Eating Mediterranean-style is beneficial as it has been associated with improved heart health, a decreased risk of many diseases such as Parkinson’s and diabetes, and reduced risks of type 2 diabetes, cancer, heart disease and mental health issues.
This popular dietary plan emphasizes vegetables, fatty fish, complex carbohydrates, and allows for moderate wine consumption. Its many health benefits have been recognized for a long time.
A Registered Dietitian, who follows the Mediterranean diet – which is praised for its countless health benefits – has divulged what she always keeps in her kitchen. This dietary pattern is widely accepted as one of the most beneficial eating habits due to its association with improved heart health and a decreased risk of many diseases such as Parkinson’s and diabetes.
The Mediterranean diet emphasizes plant-based foods such as vegetables, legumes and seafood; as well as oils like olive oil and limited amounts of wine. It is designed to limit or avoid consumption of processed, fried and red meats; refined grains; added sugar; and saturated fat.

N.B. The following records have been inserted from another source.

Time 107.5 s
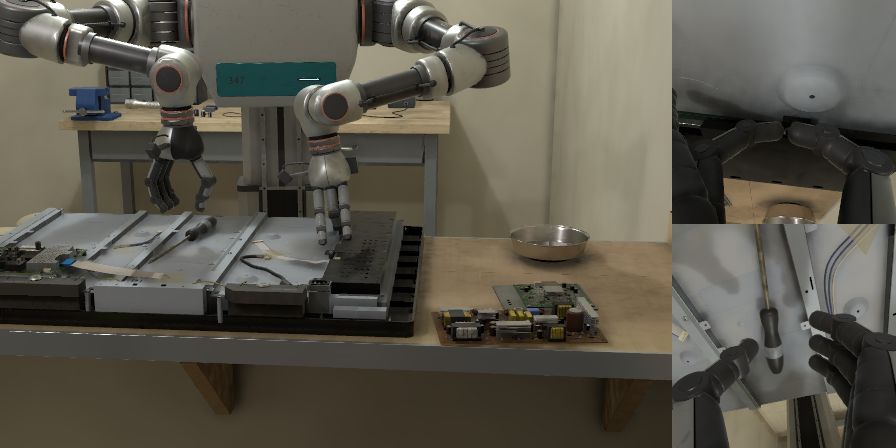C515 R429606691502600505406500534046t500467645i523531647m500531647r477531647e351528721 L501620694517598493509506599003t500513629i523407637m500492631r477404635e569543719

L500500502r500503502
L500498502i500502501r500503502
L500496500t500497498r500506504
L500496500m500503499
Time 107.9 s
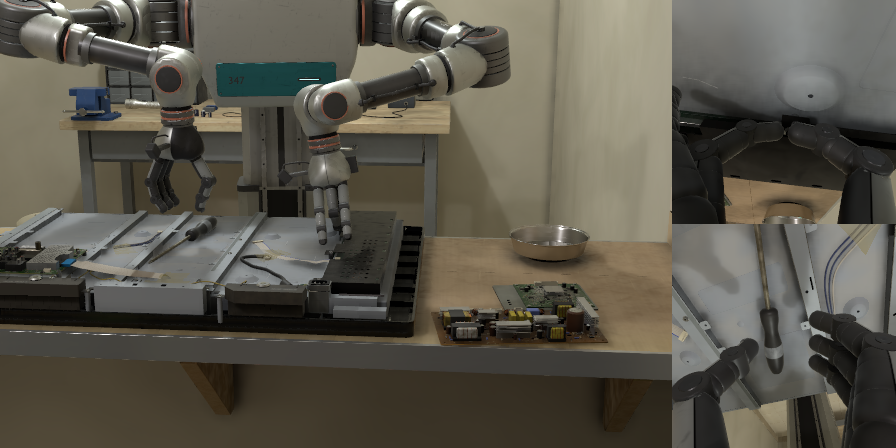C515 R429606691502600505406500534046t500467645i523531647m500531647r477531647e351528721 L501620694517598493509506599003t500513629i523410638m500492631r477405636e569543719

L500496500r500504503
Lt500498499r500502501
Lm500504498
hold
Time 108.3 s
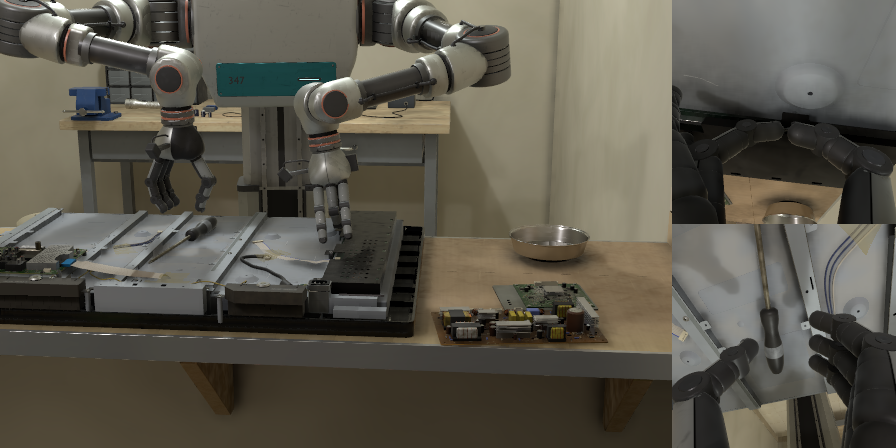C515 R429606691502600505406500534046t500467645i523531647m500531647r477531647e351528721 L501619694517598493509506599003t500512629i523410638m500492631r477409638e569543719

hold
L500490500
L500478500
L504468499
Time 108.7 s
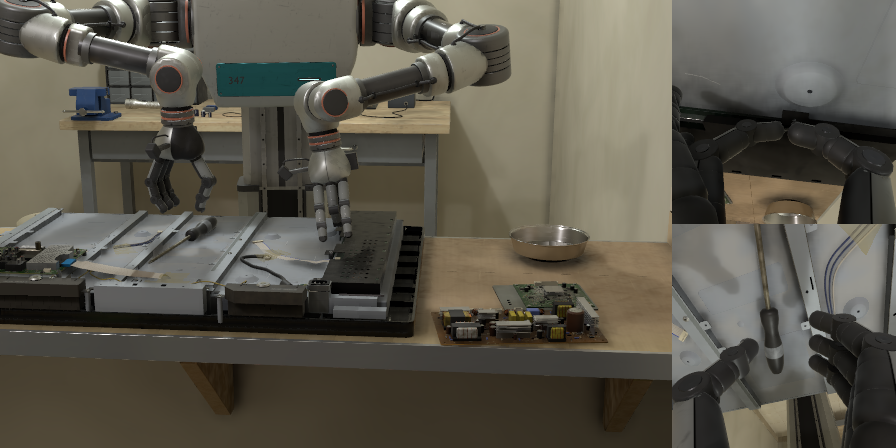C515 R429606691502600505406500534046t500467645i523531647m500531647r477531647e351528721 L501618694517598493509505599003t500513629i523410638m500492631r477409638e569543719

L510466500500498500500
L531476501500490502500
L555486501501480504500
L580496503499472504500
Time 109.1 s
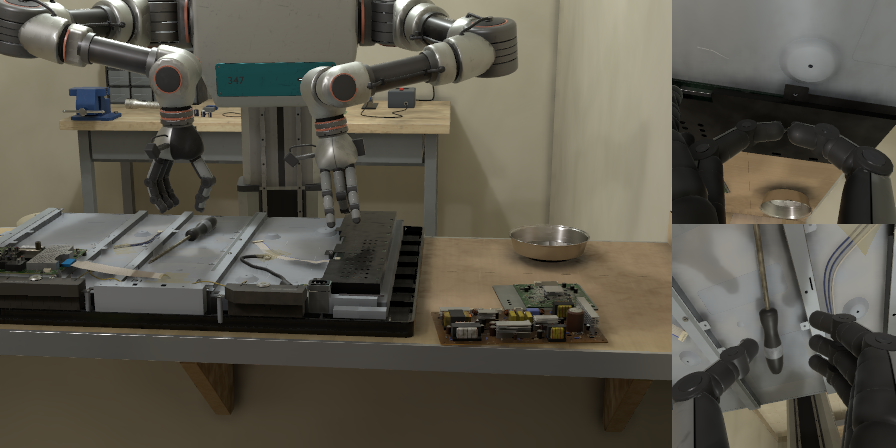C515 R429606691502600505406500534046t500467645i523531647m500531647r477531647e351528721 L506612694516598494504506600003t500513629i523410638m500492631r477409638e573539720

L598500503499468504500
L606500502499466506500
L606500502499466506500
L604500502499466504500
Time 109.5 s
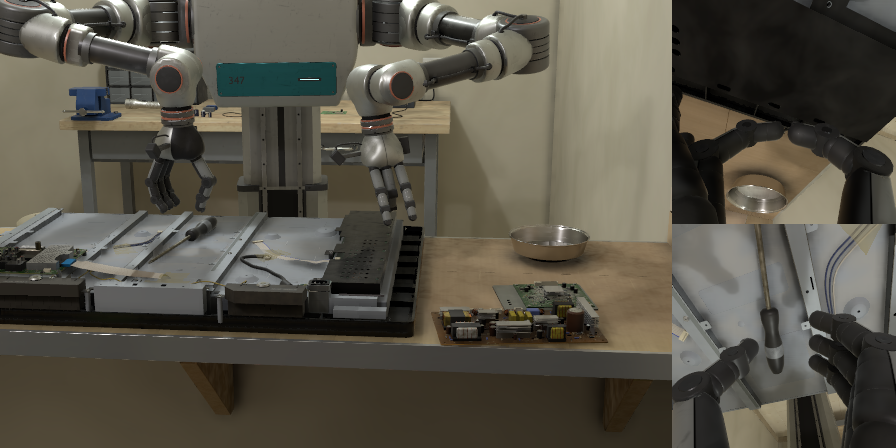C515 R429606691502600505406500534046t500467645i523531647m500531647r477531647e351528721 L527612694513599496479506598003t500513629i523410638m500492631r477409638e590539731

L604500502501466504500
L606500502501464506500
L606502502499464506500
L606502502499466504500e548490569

Kirsten Jackson, a Registered Dietitian who follows the Mediterranean diet, told Insider that research suggests it reduces the risk of several health conditions, including type 2 diabetes, cancer, heart disease and mental health issues.
As someone with IBS, the Mediterranean diet provides me with the recommended 30 plant sources per week that diversifies my gut bacteria, according to Jackson. She also emphasized that this doesn’t need to be a strict diet, and other foods can still be enjoyed in moderation. To help her eat Mediterranean-style, Jackson shared six of her go-to foods that she always keeps in her kitchen.
Nuts and Seeds
Jackson likes to keep a variety of nuts and seeds in a container, which she adds to dishes like salads and oatmeal. According to her, this provides a good source of healthy fats and diversity that are beneficial for the gut microbiota.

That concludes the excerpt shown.